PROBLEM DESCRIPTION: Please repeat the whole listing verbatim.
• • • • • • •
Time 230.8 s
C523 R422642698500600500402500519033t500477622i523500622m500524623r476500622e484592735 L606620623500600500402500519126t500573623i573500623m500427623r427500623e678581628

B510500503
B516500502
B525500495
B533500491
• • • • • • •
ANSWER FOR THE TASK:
Time 230.8 s
C523 R422642698500600500402500519033t500477622i523500622m500524623r476500622e484592735 L606620623500600500402500519126t500573623i573500623m500427623r427500623e678581628

B510500503
B516500502
B525500495
B533500491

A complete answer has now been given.